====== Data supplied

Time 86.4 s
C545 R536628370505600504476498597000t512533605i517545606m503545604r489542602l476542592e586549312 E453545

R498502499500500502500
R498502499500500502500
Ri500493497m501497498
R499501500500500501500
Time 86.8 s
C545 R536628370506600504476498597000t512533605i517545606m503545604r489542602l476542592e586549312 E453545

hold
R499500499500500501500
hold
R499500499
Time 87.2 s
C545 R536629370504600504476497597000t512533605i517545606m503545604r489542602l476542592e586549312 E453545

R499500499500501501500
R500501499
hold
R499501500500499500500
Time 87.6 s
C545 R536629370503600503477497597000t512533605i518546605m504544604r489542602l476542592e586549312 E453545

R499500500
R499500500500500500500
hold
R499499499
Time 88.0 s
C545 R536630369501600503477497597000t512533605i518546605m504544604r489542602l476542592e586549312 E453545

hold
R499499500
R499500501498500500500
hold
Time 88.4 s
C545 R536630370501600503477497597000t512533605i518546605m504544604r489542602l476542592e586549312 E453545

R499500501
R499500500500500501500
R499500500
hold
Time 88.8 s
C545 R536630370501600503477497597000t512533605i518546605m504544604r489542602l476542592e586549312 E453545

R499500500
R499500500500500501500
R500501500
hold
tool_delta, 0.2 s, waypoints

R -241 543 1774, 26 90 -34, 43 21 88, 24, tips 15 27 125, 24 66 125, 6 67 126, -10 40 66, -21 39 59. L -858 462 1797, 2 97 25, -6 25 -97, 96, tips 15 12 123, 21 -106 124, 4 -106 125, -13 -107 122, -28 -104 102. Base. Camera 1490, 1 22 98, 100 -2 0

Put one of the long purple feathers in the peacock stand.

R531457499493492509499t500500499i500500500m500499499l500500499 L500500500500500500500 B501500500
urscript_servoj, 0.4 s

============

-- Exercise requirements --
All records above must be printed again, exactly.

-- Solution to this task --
Time 86.4 s
C545 R536628370505600504476498597000t512533605i517545606m503545604r489542602l476542592e586549312 E453545

R498502499500500502500
R498502499500500502500
Ri500493497m501497498
R499501500500500501500
Time 86.8 s
C545 R536628370506600504476498597000t512533605i517545606m503545604r489542602l476542592e586549312 E453545

hold
R499500499500500501500
hold
R499500499
Time 87.2 s
C545 R536629370504600504476497597000t512533605i517545606m503545604r489542602l476542592e586549312 E453545

R499500499500501501500
R500501499
hold
R499501500500499500500
Time 87.6 s
C545 R536629370503600503477497597000t512533605i518546605m504544604r489542602l476542592e586549312 E453545

R499500500
R499500500500500500500
hold
R499499499
Time 88.0 s
C545 R536630369501600503477497597000t512533605i518546605m504544604r489542602l476542592e586549312 E453545

hold
R499499500
R499500501498500500500
hold
Time 88.4 s
C545 R536630370501600503477497597000t512533605i518546605m504544604r489542602l476542592e586549312 E453545

R499500501
R499500500500500501500
R499500500
hold
Time 88.8 s
C545 R536630370501600503477497597000t512533605i518546605m504544604r489542602l476542592e586549312 E453545

R499500500
R499500500500500501500
R500501500
hold
tool_delta, 0.2 s, waypoints

R -241 543 1774, 26 90 -34, 43 21 88, 24, tips 15 27 125, 24 66 125, 6 67 126, -10 40 66, -21 39 59. L -858 462 1797, 2 97 25, -6 25 -97, 96, tips 15 12 123, 21 -106 124, 4 -106 125, -13 -107 122, -28 -104 102. Base. Camera 1490, 1 22 98, 100 -2 0

Put one of the long purple feathers in the peacock stand.

R531457499493492509499t500500499i500500500m500499499l500500499 L500500500500500500500 B501500500
urscript_servoj, 0.4 s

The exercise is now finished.